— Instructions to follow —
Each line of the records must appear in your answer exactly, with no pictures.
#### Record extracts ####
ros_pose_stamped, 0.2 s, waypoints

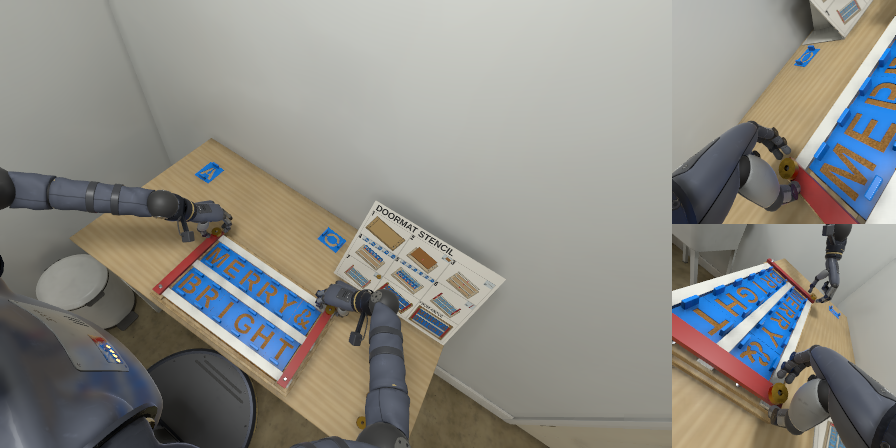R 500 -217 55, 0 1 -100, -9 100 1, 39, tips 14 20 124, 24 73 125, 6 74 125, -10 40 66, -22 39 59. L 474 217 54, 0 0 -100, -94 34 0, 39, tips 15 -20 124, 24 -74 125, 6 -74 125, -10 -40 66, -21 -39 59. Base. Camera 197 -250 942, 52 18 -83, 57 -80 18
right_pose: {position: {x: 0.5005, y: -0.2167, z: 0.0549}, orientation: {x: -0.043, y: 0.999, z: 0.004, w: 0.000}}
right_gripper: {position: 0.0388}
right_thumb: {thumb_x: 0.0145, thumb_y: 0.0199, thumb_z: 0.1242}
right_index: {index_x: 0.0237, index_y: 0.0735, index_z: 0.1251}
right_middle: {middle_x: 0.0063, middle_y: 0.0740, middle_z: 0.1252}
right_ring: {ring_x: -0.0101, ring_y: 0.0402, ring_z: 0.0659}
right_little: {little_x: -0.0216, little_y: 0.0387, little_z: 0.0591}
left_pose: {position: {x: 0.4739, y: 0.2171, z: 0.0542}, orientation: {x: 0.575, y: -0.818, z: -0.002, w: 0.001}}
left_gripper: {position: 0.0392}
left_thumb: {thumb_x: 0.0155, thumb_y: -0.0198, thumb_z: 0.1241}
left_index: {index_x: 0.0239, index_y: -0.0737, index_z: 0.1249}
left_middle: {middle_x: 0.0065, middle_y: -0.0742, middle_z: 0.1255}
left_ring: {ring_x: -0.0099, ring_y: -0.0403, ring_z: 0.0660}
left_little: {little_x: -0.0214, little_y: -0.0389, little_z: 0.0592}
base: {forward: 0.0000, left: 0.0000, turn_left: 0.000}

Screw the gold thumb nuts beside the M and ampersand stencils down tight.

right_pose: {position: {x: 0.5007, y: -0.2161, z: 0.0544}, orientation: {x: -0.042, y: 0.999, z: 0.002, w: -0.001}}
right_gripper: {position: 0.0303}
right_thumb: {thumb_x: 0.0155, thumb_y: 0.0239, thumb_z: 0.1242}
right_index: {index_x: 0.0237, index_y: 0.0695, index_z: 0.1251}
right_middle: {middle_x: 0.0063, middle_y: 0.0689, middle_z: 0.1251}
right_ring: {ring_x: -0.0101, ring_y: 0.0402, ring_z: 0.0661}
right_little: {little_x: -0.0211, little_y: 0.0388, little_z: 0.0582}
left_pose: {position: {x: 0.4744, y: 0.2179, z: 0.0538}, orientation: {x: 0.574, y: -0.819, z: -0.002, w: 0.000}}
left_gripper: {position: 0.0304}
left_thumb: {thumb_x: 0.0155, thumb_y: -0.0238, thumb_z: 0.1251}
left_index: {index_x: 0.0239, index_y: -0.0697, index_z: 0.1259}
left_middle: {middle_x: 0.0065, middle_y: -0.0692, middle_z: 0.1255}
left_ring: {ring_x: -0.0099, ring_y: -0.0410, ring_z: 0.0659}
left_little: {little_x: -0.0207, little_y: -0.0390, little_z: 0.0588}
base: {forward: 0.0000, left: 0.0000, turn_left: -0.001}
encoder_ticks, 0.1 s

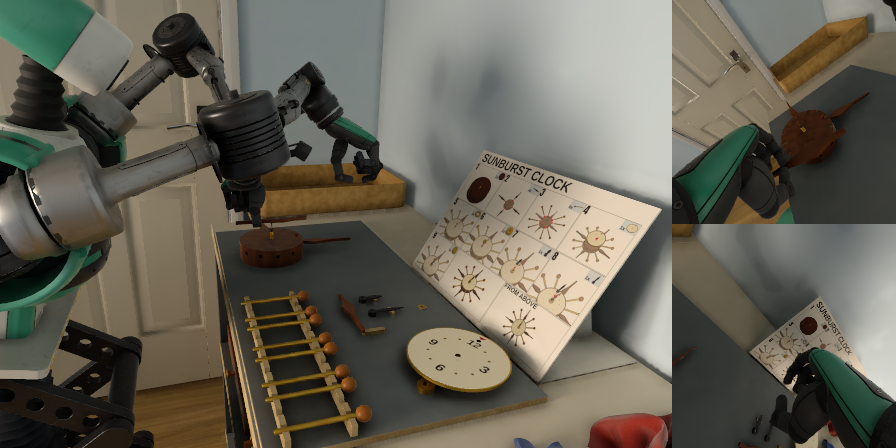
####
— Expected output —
ros_pose_stamped, 0.2 s, waypoints

R 500 -217 55, 0 1 -100, -9 100 1, 39, tips 14 20 124, 24 73 125, 6 74 125, -10 40 66, -22 39 59. L 474 217 54, 0 0 -100, -94 34 0, 39, tips 15 -20 124, 24 -74 125, 6 -74 125, -10 -40 66, -21 -39 59. Base. Camera 197 -250 942, 52 18 -83, 57 -80 18
right_pose: {position: {x: 0.5005, y: -0.2167, z: 0.0549}, orientation: {x: -0.043, y: 0.999, z: 0.004, w: 0.000}}
right_gripper: {position: 0.0388}
right_thumb: {thumb_x: 0.0145, thumb_y: 0.0199, thumb_z: 0.1242}
right_index: {index_x: 0.0237, index_y: 0.0735, index_z: 0.1251}
right_middle: {middle_x: 0.0063, middle_y: 0.0740, middle_z: 0.1252}
right_ring: {ring_x: -0.0101, ring_y: 0.0402, ring_z: 0.0659}
right_little: {little_x: -0.0216, little_y: 0.0387, little_z: 0.0591}
left_pose: {position: {x: 0.4739, y: 0.2171, z: 0.0542}, orientation: {x: 0.575, y: -0.818, z: -0.002, w: 0.001}}
left_gripper: {position: 0.0392}
left_thumb: {thumb_x: 0.0155, thumb_y: -0.0198, thumb_z: 0.1241}
left_index: {index_x: 0.0239, index_y: -0.0737, index_z: 0.1249}
left_middle: {middle_x: 0.0065, middle_y: -0.0742, middle_z: 0.1255}
left_ring: {ring_x: -0.0099, ring_y: -0.0403, ring_z: 0.0660}
left_little: {little_x: -0.0214, little_y: -0.0389, little_z: 0.0592}
base: {forward: 0.0000, left: 0.0000, turn_left: 0.000}

Screw the gold thumb nuts beside the M and ampersand stencils down tight.

right_pose: {position: {x: 0.5007, y: -0.2161, z: 0.0544}, orientation: {x: -0.042, y: 0.999, z: 0.002, w: -0.001}}
right_gripper: {position: 0.0303}
right_thumb: {thumb_x: 0.0155, thumb_y: 0.0239, thumb_z: 0.1242}
right_index: {index_x: 0.0237, index_y: 0.0695, index_z: 0.1251}
right_middle: {middle_x: 0.0063, middle_y: 0.0689, middle_z: 0.1251}
right_ring: {ring_x: -0.0101, ring_y: 0.0402, ring_z: 0.0661}
right_little: {little_x: -0.0211, little_y: 0.0388, little_z: 0.0582}
left_pose: {position: {x: 0.4744, y: 0.2179, z: 0.0538}, orientation: {x: 0.574, y: -0.819, z: -0.002, w: 0.000}}
left_gripper: {position: 0.0304}
left_thumb: {thumb_x: 0.0155, thumb_y: -0.0238, thumb_z: 0.1251}
left_index: {index_x: 0.0239, index_y: -0.0697, index_z: 0.1259}
left_middle: {middle_x: 0.0065, middle_y: -0.0692, middle_z: 0.1255}
left_ring: {ring_x: -0.0099, ring_y: -0.0410, ring_z: 0.0659}
left_little: {little_x: -0.0207, little_y: -0.0390, little_z: 0.0588}
base: {forward: 0.0000, left: 0.0000, turn_left: -0.001}
encoder_ticks, 0.1 s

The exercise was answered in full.